A child’s temperament may also come into play, if siblings are on different wavelengths as far as personality goes, they might not get along very well. Think about a time that your just wanted to read a book, watch TV or do something on your own and there someone there who would not stop talking who kept interrupting or asking questions. Yeah, I bet you can and I also bet that you can remember how infuriating it can get.
When to intervene?
A good rule of thumb on whether or not to intervene in your children fighting is if there’s a physical altercation. If your children are just arguing, yelling, name calling, try to let them work it out themselves (within reason). If you always break up the fights, your kids may learn that Mom/Dad is going to come rescue me and fix my problem, rather than learning how to compromise and problem solve on their own.

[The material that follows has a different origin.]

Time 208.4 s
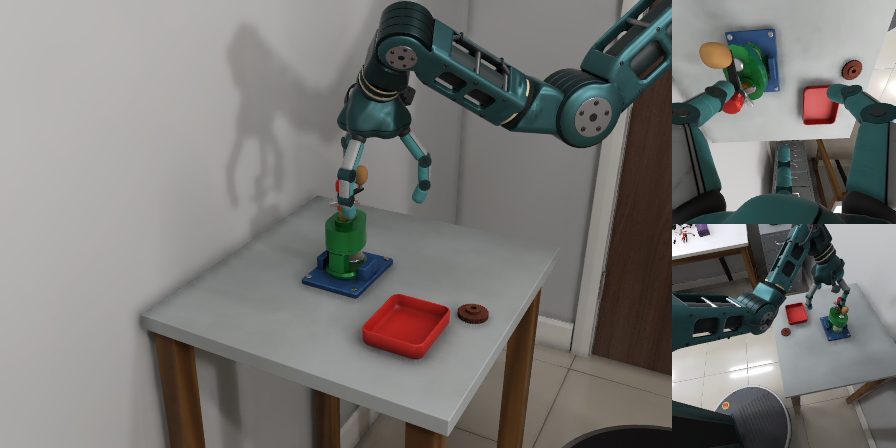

When sitting back isn’t an option, and you need to step in before the whole house implodes, it’s important that you work through the situation with your children. Don’t just stop the argument and send the kids on their way. Help your children process and problem solve the situation; ask them ways they could have handled the situation differently. Don’t turn it into the “blame game”, each child is equally responsible for fighting. Finally, try to get your children to a point where they can agree to a compromise; it may not be exactly want, but they may get some of what they want.
Reducing arguments
Setting ground rules for arguments can also be a good idea; putting boundaries in place for what is and what is not acceptable behaviors during arguments (you as a parent can also reinforce this in your home during your own disagreements with family).
Giving each child one-on-one attention can help reduce sibling rivalry and arguments, especially when spending time with them involves their own interests and needs.
You could also provide your children with a few toys or items that are solely theirs, that the item is off limits to the other sibling and vice versa, that way there is no doubt who the item belongs to. This cans give the kids a sense of ownership and individuality.
Spending some quality time together as a family may also help; watching a move, going to a park, playing a bored game can ease tension between the siblings while you get to spend time with both of them.
With all of that has been said, there will always be sibling arguments (even into adulthood), but as parents we can try and mitigate and mediate the arguments our children have. We may not win them all, and there may be times when the outcome is less than desirable by all parties involved,. But, we as parents can lay the groundwork for healthy sibling relationships (and relationships in general) with how we act and react to others in our home and community.